Kabar baiknya, RANS berhasil menekan beban pokok pendapatan
sebesar 20,14% menjadi Rp200,66 miliar, sehingga margin laba bruto perusahaan
justru naik dari 38,79% pada 2024 menjadi 43,21% pada 2025.
Sebagai bentuk komitmen kepada calon investor publik, RANS
juga berencana membagikan dividen tunai maksimal 35% dari laba bersih mulai
tahun buku 2026, dengan tetap memperhatikan kondisi keuangan dan persetujuan
rapat umum pemegang saham.
![]() |
| Raffi Ahmad menggunakan kemeja batik dan berkacamata. Sumber: Bisnis.com |
Siapa di Balik Saham RANS
Berdasarkan prospektus IPO ringkas, Raffi Ahmad
tercatat sebagai pemegang saham pengendali RANS dengan kepemilikan 78,68%
sebelum penawaran umum.
Sejumlah nama dengan latar belakang berbeda juga tercatat
berada di balik perusahaan ini, mulai dari pejabat pengelola BUMN, eksekutif
industri media, hingga Kaesang Pangarep yang menjabat sebagai komisaris sejak
2021.
Secara struktural, RANS dipimpin Nagita Slavina
sebagai CEO dan founder, Raffi Ahmad sebagai founder, serta Sutanto
Hartono sebagai executive chairman.
RANS sendiri dikategorikan dalam sektor consumer cyclicals
dengan subsektor entertainment and movie production.

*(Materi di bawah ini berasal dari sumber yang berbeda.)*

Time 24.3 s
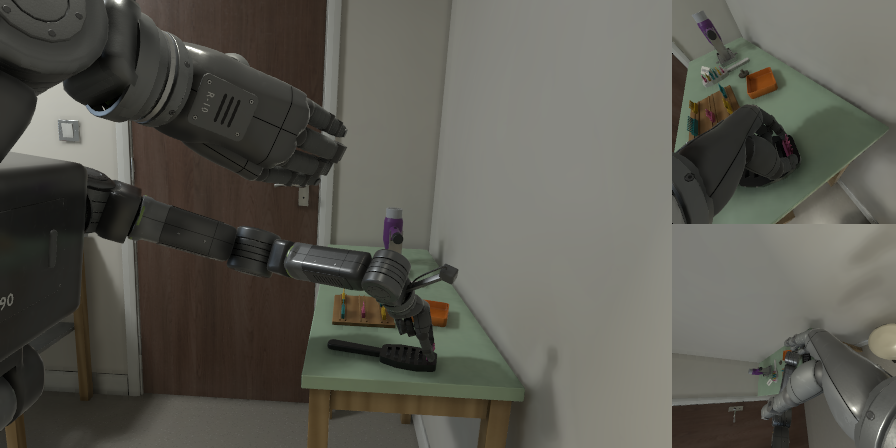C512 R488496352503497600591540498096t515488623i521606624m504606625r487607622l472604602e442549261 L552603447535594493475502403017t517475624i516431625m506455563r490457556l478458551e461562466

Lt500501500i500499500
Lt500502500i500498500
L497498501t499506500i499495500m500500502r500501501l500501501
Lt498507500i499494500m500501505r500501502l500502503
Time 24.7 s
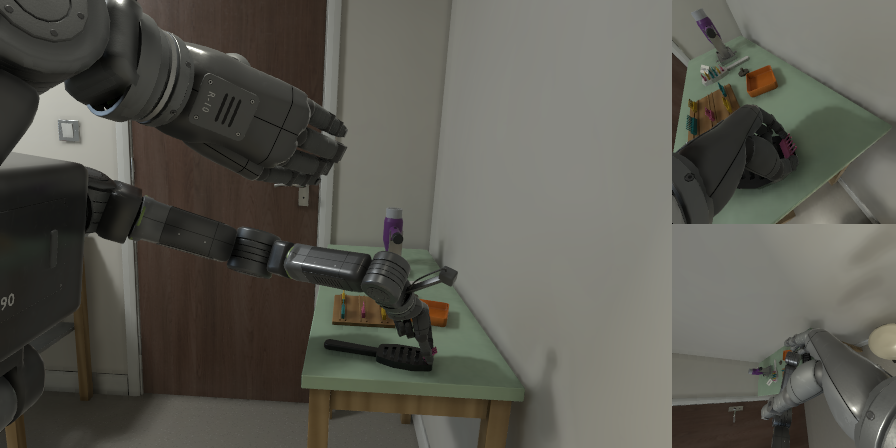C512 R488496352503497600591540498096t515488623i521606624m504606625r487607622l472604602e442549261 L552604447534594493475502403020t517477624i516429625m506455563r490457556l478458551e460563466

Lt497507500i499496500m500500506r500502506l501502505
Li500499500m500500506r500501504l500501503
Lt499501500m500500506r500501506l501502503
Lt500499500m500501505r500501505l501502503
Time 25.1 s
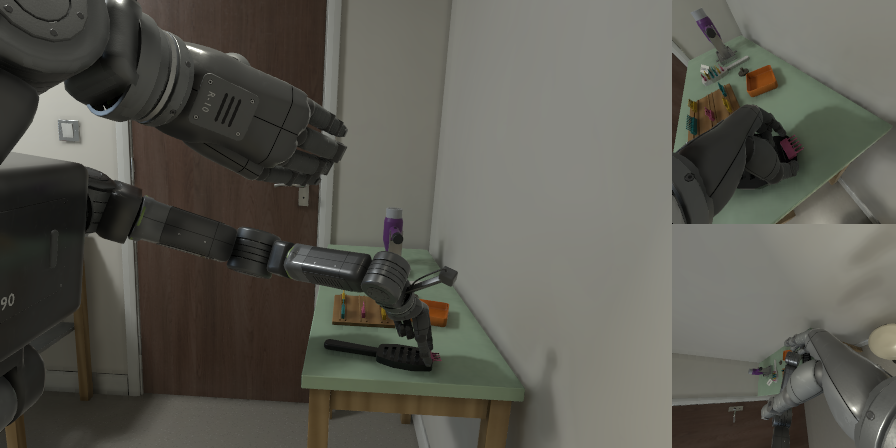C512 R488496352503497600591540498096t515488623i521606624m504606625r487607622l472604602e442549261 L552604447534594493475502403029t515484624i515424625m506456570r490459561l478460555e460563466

Perseroan menjalankan bisnis media dan hiburan, pengelolaan
kekayaan intelektual (IP), penyelenggaraan acara, serta investasi melalui
perusahaan induk.
Model bisnis ini dibangun sebagai platform hiburan berbasis
IP dan distribusi audiens, di mana setiap lini usaha mulai dari agensi kreatif,
manajemen talenta, animasi, musik, hingga F&B dirancang saling melengkapi
untuk memperkuat ekosistem secara keseluruhan.
Perjalanan Panjang Menuju Lantai Bursa
Rencana IPO RANS sebenarnya sudah digadang-gadang sejak
2023, ketika Raffi Ahmad pertama kali mengklaim valuasi bisnisnya telah
menyentuh angka Rp3 triliun.
Pada masa itu, RANS sempat menjajaki kerja sama dengan
investor strategis seperti Surya Citra Media (SCMA) yang menukar
pendanaan dengan kepemilikan 17% saham RANS.

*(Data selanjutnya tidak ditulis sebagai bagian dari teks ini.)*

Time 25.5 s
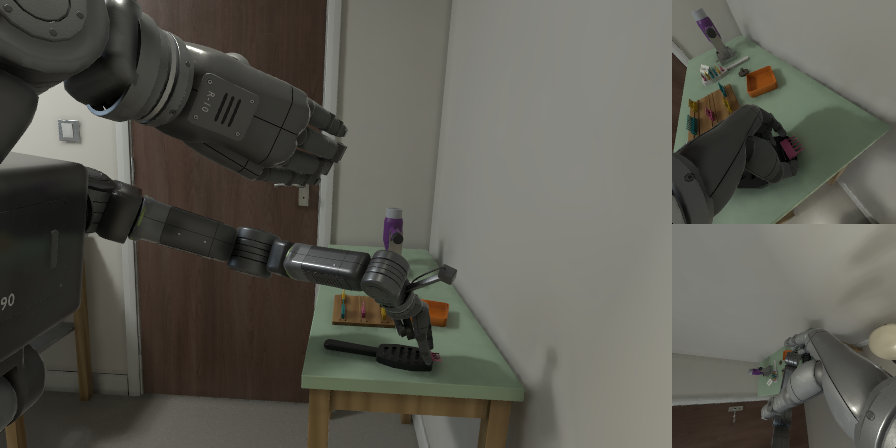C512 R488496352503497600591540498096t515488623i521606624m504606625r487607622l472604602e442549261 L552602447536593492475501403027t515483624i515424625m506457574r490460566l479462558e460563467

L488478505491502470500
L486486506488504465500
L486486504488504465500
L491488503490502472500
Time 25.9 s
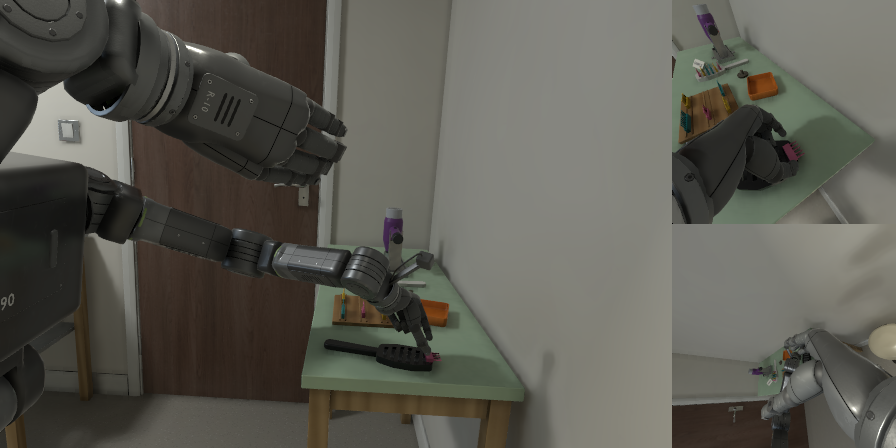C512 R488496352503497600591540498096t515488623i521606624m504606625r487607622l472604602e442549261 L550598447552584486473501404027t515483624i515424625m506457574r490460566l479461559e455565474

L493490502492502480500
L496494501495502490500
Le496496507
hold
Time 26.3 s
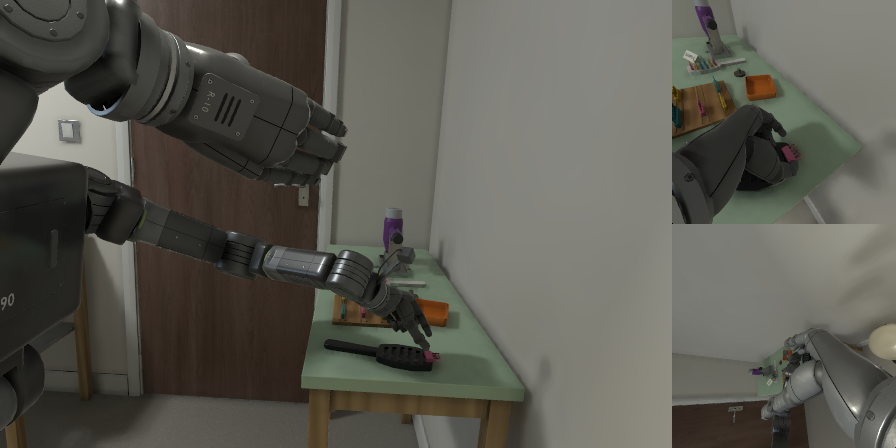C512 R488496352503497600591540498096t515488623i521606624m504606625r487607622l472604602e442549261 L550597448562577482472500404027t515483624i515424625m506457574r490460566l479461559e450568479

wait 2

Wacana ini kembali mencuat pada Mei 2026 setelah pejabat Bursa
Efek Indonesia memberi sinyal adanya perusahaan dari sektor industri
kreatif yang masuk dalam pipeline pencatatan saham.
Perseroan yang awalnya bernama PT RNR Film Internasional
ini berganti nama menjadi PT Rans Entertainmen Indonesia pada 7 Juli
2021, dan mulai beroperasi secara komersial sejak 2018.
Saat ini, kantor pusat RANS berlokasi di RANS Office
Building, kawasan Bumi Serpong Damai (BSD), Tangerang Selatan,
Banten.
Bagi calon investor, sejumlah analis pasar modal sebelumnya
mengingatkan agar tidak hanya melihat klaim valuasi semata, melainkan
mencermati prospektus secara menyeluruh termasuk nilai aset, ekuitas,
pendapatan, dan laba bersih Perusahaan sebelum memutuskan untuk berpartisipasi
dalam penawaran saham RANS.
Disclaimer : Artikel ini akan diperbarui seiring perkembangan proses IPO RANS Entertainment, termasuk hasil penetapan harga final dan realisasi pencatatan saham di BEI.